REPUBLIKA.CO.ID, NEW YORK -- Sekretaris Jenderal Perserikatan Bangsa-Bangsa (PBB) Antonio Guterres memperingatkan dunia berada dalam perjuangan hidup atau mati untuk bertahan hidup. Kekacauan iklim berderap di depan dan menuduh 20 negara terkaya di dunia gagal berbuat cukup untuk menghentikan planet ini dari kepanasan.
"Kita berada dalam perjuangan hidup atau mati untuk keselamatan kita sendiri hari ini dan kelangsungan hidup kita besok,” kata Guterres.
Guterres mengatakan, emisi gas rumah kaca pemanasan global selalu tinggi dan meningkat. Dia menekankan saatnya untuk kompromi tingkat kuantum antara negara-negara maju serta kaya yang mengeluarkan sebagian besar gas, sedangkan negara-negara berkembang yang sering merasa efek terburuknya.

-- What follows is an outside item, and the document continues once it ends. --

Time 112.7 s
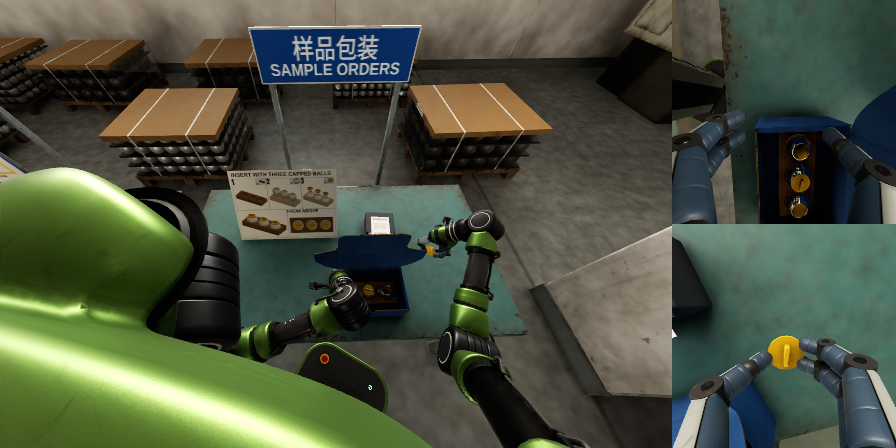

Dalam beberapa minggu terakhir, Guterres telah meningkatkan dorongan isu iklim dengan meminta para pencemar membayar untuk yang telah dilakukan. Dia mengatakan, bahwa orang-orang membutuhkan tindakan sekarang.
“Kegagalan untuk bertindak atas kerugian dan kerusakan akan menyebabkan lebih banyak hilangnya kepercayaan dan lebih banyak kerusakan iklim. Ini adalah keharusan moral yang tidak bisa diabaikan," ujar sekjen PBB itu.
Sekjen PBB ini berbicara ketika perwakilan pemerintah membuka pertemuan di ibu kota Kongo, Kinshasa, untuk mempersiapkan konferensi iklim utama yang dipimpin PBB di resor Mesir Sharm el-Sheikh pada November. Dampak iklim saat ini sangat terlihat jelas di seluruh dunia, mulai dari banjir yang membuat sepertiga wilayah Pakistan terendam air dan musim panas terpanas di Eropa dalam 500 tahun, hingga badai dan topan yang melanda Filipina, Kuba, dan negara bagian Florida di Amerika Serikat (AS).
Menurut Guterres, pertemuan COP27 di Mesir harus menjadi tempat untuk bertindak atas kerugian dan kerusakan. Dalam bahasa yang sangat kritis, dia mengatakan, komitmen oleh kelompok G20 dari 20 ekonomi terkemuka dunia datang terlalu sedikit dan terlalu terlambat.
Guterres memperingatkan bahwa janji dan kebijakan saat ini menutup pintu peluang untuk membatasi kenaikan suhu global hingga 2 derajat Celcius, apalagi memenuhi tujuan 1,5 derajat. "COP27 adalah tempat bagi semua negara, yang dipimpin oleh G20, untuk menunjukkan bahwa mereka berada dalam pertarungan ini, dan di dalamnya bersama-sama,” kata Guterres.
“Dan cara terbaik untuk menunjukkannya adalah dengan hadir di COP27 di Sharm el-Sheikh," ujarnya.
Negara-negara kaya, terutama AS, telah mengeluarkan jauh lebih banyak karbon dioksida yang memerangkap panas dari pembakaran batu bara, minyak, dan gas alam. Namun, negara-negara miskin seperti Pakistan dan Kuba telah dirugikan jauh lebih banyak daripada bagian mereka dalam emisi karbon global.
Kerugian dan kerusakan telah dibicarakan selama bertahun-tahun, tetapi negara-negara kaya sering menolak keras untuk menegosiasikan rincian tentang membayar bencana iklim di masa lalu, seperti banjir Pakistan musim panas ini. Masalah ini mendasar bagi negara-negara berkembang di dunia dan Guterres mengingatkan negara-negara kaya.
"Mereka tidak dapat mencoba dan menutupinya dengan menyembunyikan... negara-negara G20 harus bertanggung jawab atas kebutuhan besar yang disebabkan oleh tindakan mereka," kata Mohamed Adow dari Power Shift Africa yang mencoba memobilisasi aksi iklim di Afrika.
Profesor ilmu iklim dan hubungan internasional Princeton University Michael Oppenheimer mengatakan, jika negara berpenghasilan tinggi dan penghasil emisi besar lainnya seperti China ingin agar konvensi PBB tentang perubahan iklim tetap bermanfaat, mereka perlu bergulat serius dengan kerugian dan kerusakan. Jika tidak, negosiasi menuju kemacetan yang tak berkesudahan.